Cadet se mit à pleurer, sans que sa bouche cessât de sourire comme c’était son habitude invincible. Quant à Marsillat, il fut touché de la reconnaissance de Jeanne, et une sorte d’affection dont il était loin d’être incapable vint se mêler à son désir sans en diminuer l’intensité. Il avait le cœur bon et la conscience peu farouche. Il rêva un instant au moyen de concilier sa passion avec sa loyauté, et le compromis fut assez lestement signé. C’était un homme d’affaires si habile !

— Maintenant, dit Guillaume en se rapprochant de Jeanne, peux-tu me dire, ma chère enfant, pourquoi tu veux me retirer le droit de m’occuper de ton sort ?

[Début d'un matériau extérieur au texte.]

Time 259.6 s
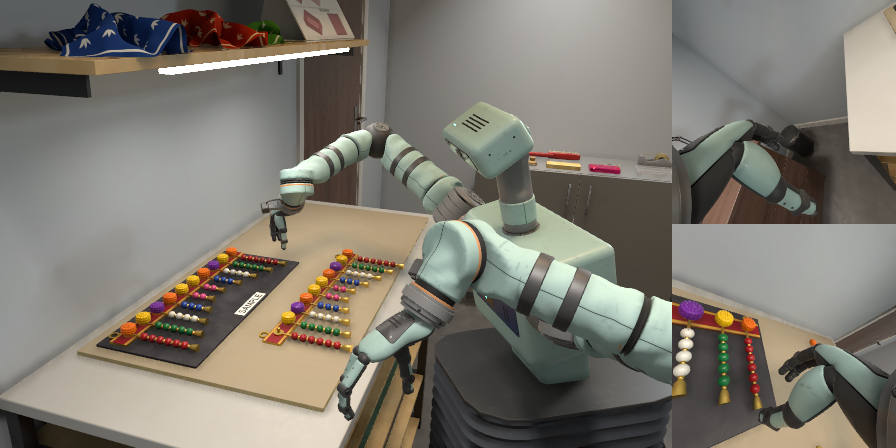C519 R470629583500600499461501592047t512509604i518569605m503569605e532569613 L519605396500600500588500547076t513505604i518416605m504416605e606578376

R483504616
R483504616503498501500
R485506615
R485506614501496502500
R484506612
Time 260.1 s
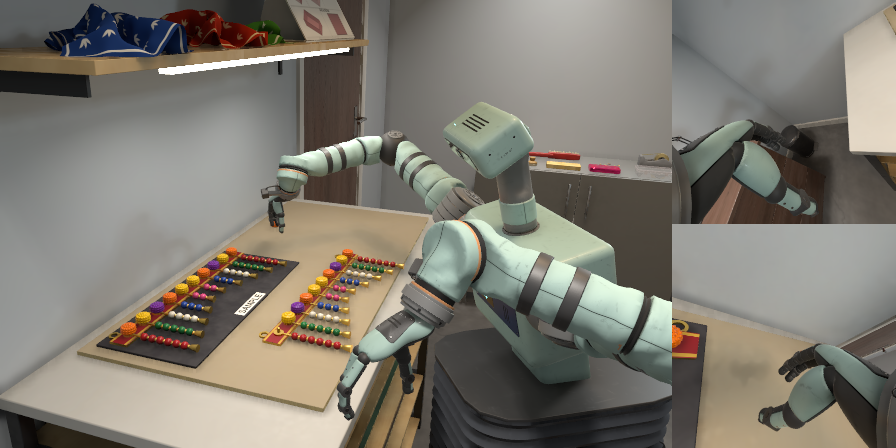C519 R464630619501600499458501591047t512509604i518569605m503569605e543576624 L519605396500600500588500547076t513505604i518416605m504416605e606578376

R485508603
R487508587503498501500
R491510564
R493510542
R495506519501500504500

— Je ne vous refuse pas ça, mon parrain. Vous me conseillerez où je dois me retirer ; et si j’ai besoin de crédit pour acheter mon deuil, vous me permettrez de me recommander de vous. C’est bien assez ; je ne veux rien de plus.

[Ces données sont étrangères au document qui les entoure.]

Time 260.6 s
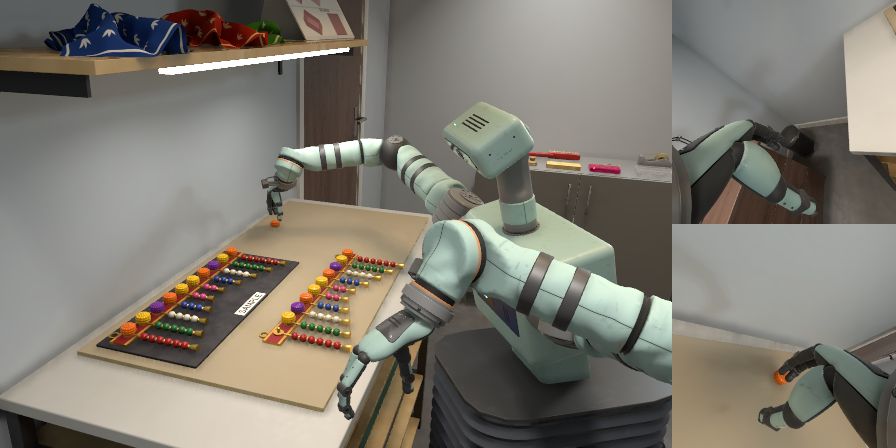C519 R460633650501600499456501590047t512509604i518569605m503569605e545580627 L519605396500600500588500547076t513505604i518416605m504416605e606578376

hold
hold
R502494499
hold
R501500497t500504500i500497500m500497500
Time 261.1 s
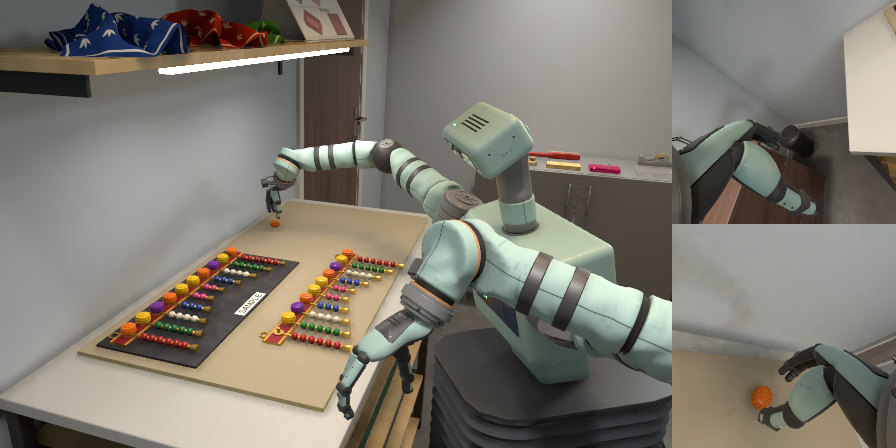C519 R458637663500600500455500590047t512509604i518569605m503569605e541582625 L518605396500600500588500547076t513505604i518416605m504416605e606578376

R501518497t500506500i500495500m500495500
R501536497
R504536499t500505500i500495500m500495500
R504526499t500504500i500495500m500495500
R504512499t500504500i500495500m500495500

— C’est ce que nous verrons, Jeanne. D’où te vient donc cette fierté ? c’est de la méfiance contre moi.

— Oh ! ne croyez pas ça, mon petit parrain, je n’en suis pas capable ! mais je vas vous dire, j’ai des raisons de refuser votre argent, à cause de vous, et j’en ai aussi à cause de moi. Les raisons à cause de vous, c’est que vous ne savez pas encore si votre mère sera consentante de tout ça, et qu’un jeune homme comme vous, ça n’a pas toujours plus d’argent que ce n’est de besoin.

— Qui t’a appris ces choses-là, Jeanne ?

— C’est M. Marsillat, qui s’y connaît bien ; pas vrai, monsieur Marsillat, que vous m’avez dit, à ce matin, avant de revenir à Toull, que mon parrain n’avait pas encore la jouissance du bien de son père, et que ça le gênerait beaucoup de me payer ma maison ?

— Ah ! s’écria Guillaume en regardant fixement Léon, vous avez eu la bonté de vous occuper de mes affaires à ce point ?

— Est-ce que je t’ai parlé de cela, Jeanne ? je ne m’en souviens pas, dit Marsillat, avec le ton d’une profonde indifférence.

— Oh ! vous devez bien vous en souvenir, monsieur Léon ! à telles enseignes, que vous avez eu la bonté de m’offrir de faire rebâtir ma maison, disant que vous, ça ne vous gênerait en rien.

— Ah ! s’écria Claudie, dont les yeux s’arrondirent comme ceux d’un chat, M. Léon t’a proposé ça ?

— Je comprends, dit Guillaume avec amertume ; M. Léon préfère être ton bienfaiteur, et tu préfères ses bienfaits aux miens, Jeanne ?

— Oh ! non, mon parrain, je sais bien ce qui est convenant, et ce qui ne l’est pas. M. Marsillat n’est pas mon parrain, et il parlait comme ça par amitié pour vous, et par grande charité pour moi. Mais je lui ai bien dit, comme je lui dis encore devant vous, que si j’acceptais ça, je ferais mal parler de moi, et que ça me rendrait un bien mauvais service.

— Vous parlez avec bonté et avec sagesse, Jeanne, dit le curé.

— Oh ! non, monsieur le curé, dit Jeanne, je parle dans la vérité de mon cœur. J’ai bien de l’obligation à M. Marsillat, mais je n’accepterai jamais ça.

— Peste soit de l’innocente ! pensa Marsillat, très-mortifié de voir ébruiter avec tant de bonne foi ses tentatives de séduction.

— Tant qu’à la maison, reprit Jeanne, il n’y faut pas songer, mon parrain, ça ne me ferait ni chaud ni froid de la voir neuve. Ça ne serait jamais la même maison où ma mère m’a élevée, où elle a vécu, où elle a mouru. J’ai donné les meubles à ma tante, il le fallait bien pour la déchagriner un peu. Des meubles neufs, je n’en ai pas besoin. Pour moi toute seule, qu’est-ce qu’il me faut ? j’aurais aimé ce qui m’aurait venu de ma mère, voilà tout.

— Cependant, dit Marsillat avec l’intention de repousser les soupçons de Guillaume et de M. Alain, avec votre maison vous auriez trouvé facilement un mari, ma pauvre Jeanne ? au lieu qu’à présent… !

— À présent ? s’écria ingénument Cadet, alle en trouvera un tout de même quand que c’est qu’alle voudra… Alle peut bien se passer de maison, allez !

— Serait-ce là l’amant préféré de la belle Jeanne ? pensèrent en même temps Guillaume et Léon, en tournant leurs regards sur la figure épaisse et rebondie du gros Cadet.